La Contraloría General de la República, por su parte, ha dejado de ejercer su función esencial de control del gasto público. En lugar de investigar la corrupción estructural que ha devastado la economía venezolana, ha sido utilizada como instrumento de persecución política mediante la figura de las inhabilitaciones administrativas. Casos como el nombramiento de Elvis Amoroso en 2018, en medio de cuestionamientos sobre la legalidad del proceso, reflejan esta distorsión institucional. Así, el control dejó de ser técnico para convertirse en discrecional, y la transparencia fue sustituida por la opacidad. La corrupción, lejos de ser combatida, ha sido tolerada —cuando no protegida— por los órganos encargados de erradicarla.
Todo ello desemboca en la paradoja más grave: la existencia de un “Poder Moral” en un sistema donde la moral pública ha sido erosionada de forma sistemática. Como advertía Alexis de Tocqueville**,** las instituciones democráticas no pueden sostenerse sin un sustrato ético que las legitime; cuando ese sustrato desaparece, las formas sobreviven, pero el espíritu democrático se extingue.

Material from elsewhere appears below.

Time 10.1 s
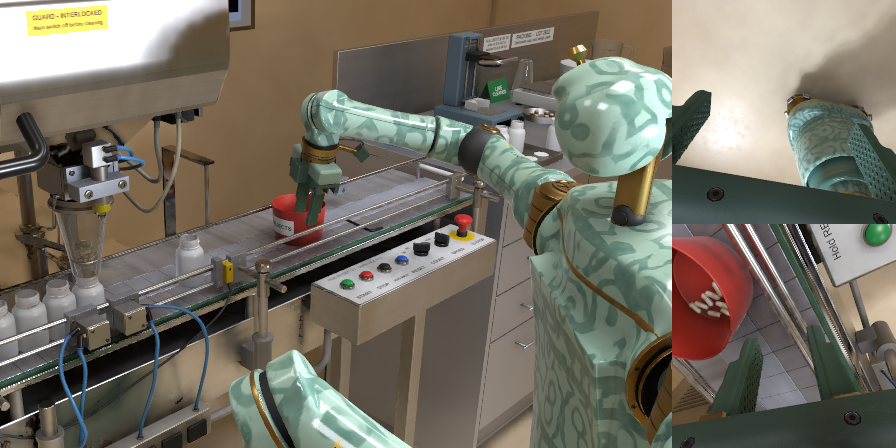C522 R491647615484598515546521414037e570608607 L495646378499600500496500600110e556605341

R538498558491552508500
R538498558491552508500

No es casual que, en este contexto, la credibilidad del Poder Ciudadano haya colapsado. Cuando no hay “parte de buena fe” en el ejercicio del poder —cuando quienes deben garantizar justicia, derechos y transparencia actúan con parcialidad deliberada— el Estado deja de ser un árbitro para convertirse en actor interesado. Ya desde los primeros años del chavismo se advertía que estos órganos actuaban alineados con el Ejecutivo, incumpliendo su deber de control y sanción. Lo que en un inicio fue una señal de alerta se consolidó con el tiempo como una práctica estructural. En ese escenario, el ciudadano no solo pierde protección: pierde la posibilidad misma de reclamar.
La tragedia venezolana no es únicamente económica o social; es, ante todo, institucional. Sin autonomía en los poderes públicos no hay República posible. Y sin República, la ley no es más que una herramienta al servicio de quienes la manipulan.